So, a company have 500 reviews and their current rating is 3.2 stars out of 5.
I'm trying to calculate how many 5 star reviews they'd need to get to reach an overall rating of 4 stars.
I'm basically just looking for an equation that would output this answer (using to track stuff in a spreadsheet).
Any help would be appreciated.
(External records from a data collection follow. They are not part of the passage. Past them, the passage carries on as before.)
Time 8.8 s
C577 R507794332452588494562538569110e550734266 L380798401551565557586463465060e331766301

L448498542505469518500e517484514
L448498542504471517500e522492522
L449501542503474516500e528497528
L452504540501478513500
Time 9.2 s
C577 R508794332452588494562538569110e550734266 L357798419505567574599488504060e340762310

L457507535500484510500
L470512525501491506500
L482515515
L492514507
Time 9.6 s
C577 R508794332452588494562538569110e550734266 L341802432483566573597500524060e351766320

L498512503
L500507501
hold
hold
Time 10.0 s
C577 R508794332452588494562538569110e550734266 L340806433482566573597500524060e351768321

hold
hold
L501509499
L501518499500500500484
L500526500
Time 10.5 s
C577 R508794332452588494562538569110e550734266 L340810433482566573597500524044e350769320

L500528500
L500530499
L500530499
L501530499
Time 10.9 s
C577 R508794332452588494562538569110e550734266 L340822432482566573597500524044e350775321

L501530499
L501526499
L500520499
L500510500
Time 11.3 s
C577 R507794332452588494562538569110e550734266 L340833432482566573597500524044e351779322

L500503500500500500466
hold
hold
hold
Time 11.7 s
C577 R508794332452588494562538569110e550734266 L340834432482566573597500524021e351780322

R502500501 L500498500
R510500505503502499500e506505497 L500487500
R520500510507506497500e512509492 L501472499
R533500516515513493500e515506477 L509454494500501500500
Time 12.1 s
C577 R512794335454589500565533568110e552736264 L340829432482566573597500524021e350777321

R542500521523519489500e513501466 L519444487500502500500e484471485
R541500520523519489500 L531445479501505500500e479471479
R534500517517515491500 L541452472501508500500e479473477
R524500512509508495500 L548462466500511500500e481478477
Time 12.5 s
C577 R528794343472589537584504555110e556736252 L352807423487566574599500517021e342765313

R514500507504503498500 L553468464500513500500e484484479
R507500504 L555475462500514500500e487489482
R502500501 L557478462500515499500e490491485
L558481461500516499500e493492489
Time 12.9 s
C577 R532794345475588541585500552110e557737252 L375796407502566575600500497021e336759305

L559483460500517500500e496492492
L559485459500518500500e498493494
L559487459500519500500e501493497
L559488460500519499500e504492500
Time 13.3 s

Thanks!
An equation would look something like...
$$n = \frac{t(m_2 - m_1)}{c - m_2}$$
where
$m_1$ is the old average among $t$ number of ratings
$m_2$ is the new average among $t$ number of ratings
$t$ is the number of ratings used in the first average
$c$ is the score ($0-5$ stars) of the additional ratings used in the new average
$n$ is the number of the additional ratings used in the new average
In your specific application you have...
$$n = \frac{500(4 - 3.2)}{5-4}$$
You can see the math as follows: let $s_i$ be the $i$th score, or rating, for $i = 1,2,3,...,500$. We know that...
$$\frac{\sum_{i=1}^{500} s_i}{500} = 3.2$$
$$\sum_{i=1}^{500} s_i = 1600$$
We want to solve for $n$ in the following
$$\frac{5n+ \sum_{i=1}^{500} s_i}{500 +n} = 4$$
$$\frac{5n+ 1600}{500 +n} = 4$$
$$5n+ 1600 = 4(500 +n)$$
$$5n+ 1600 = 2000 + 4n$$
$$5n - 4n = 2000 - 1600$$
$$n = 400$$